I. To determine the maximum tolerated dose (MTD) for P-SFRT, which will be used as the recommended phase II dose (RP2D) for P-SFRT prior to standard fractionated radiation therapy and surgical intervention for retroperitoneal sarcoma (RPS). (Phase I) II. To determine the efficacy of P-SFRT prior to standard fractionated radiation therapy and surgical intervention for RPS. (Phase II)

SECONDARY OBJECTIVES:

I. To determine whether P-SFRT is safe when administered prior to standard fractionated radiation therapy and surgery for RPS. (Phase I) II. To determine progression-free survival (PFS) in patients with RPS who have been treated with P-SFRT prior to standard fractionated radiation therapy and surgical intervention. (Phase II) III. To determine overall survival (OS) in patients with RPS who have been treated with P-SFRT prior to standard fractionated radiation therapy and surgical intervention. (Phase II) IV. To determine objective response (OR) in patients with RPS who have been treated with P-SFRT prior to standard fractionated radiation therapy and surgical intervention. (Phase II)

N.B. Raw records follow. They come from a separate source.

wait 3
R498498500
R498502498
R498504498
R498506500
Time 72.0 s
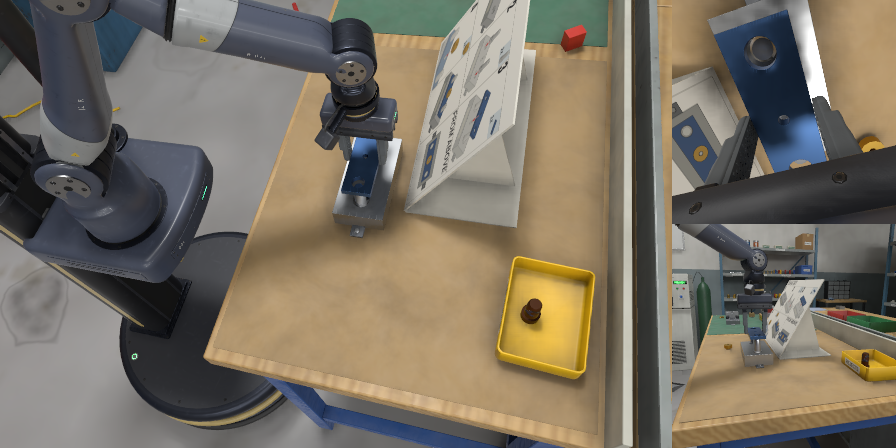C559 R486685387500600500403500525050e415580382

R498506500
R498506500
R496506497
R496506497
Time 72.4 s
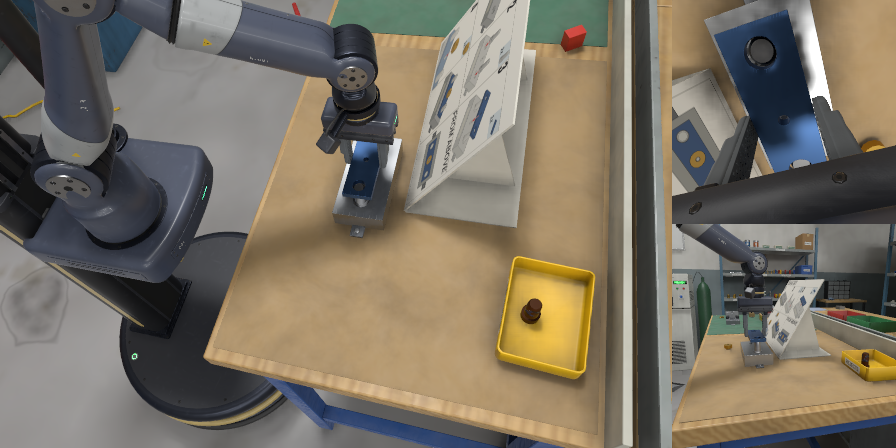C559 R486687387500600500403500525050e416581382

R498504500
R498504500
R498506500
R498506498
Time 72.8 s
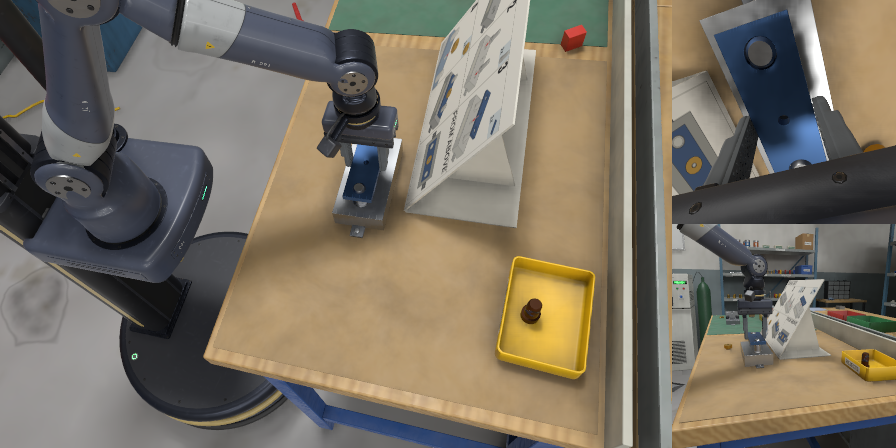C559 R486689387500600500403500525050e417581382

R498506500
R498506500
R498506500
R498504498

OUTLINE: This is a phase I, dose-escalation study of P-SFRT followed by a phase II study.

Patients undergo P-SFRT over 1 fraction and then undergo image-guided intensity modulated radiation therapy (IG-IMRT) over 25-28 fractions for 35 to 42 days. Patients undergo surgical resection 21 to 35 days after radiation therapy. Patients undergo blood sample collection during screening and on study. Patients also undergo biopsy during screening and computed tomography (CT) on study and on follow up.

After completion of study treatment, patients are followed up at 30 and 90 days after surgery, and then up to 36 months.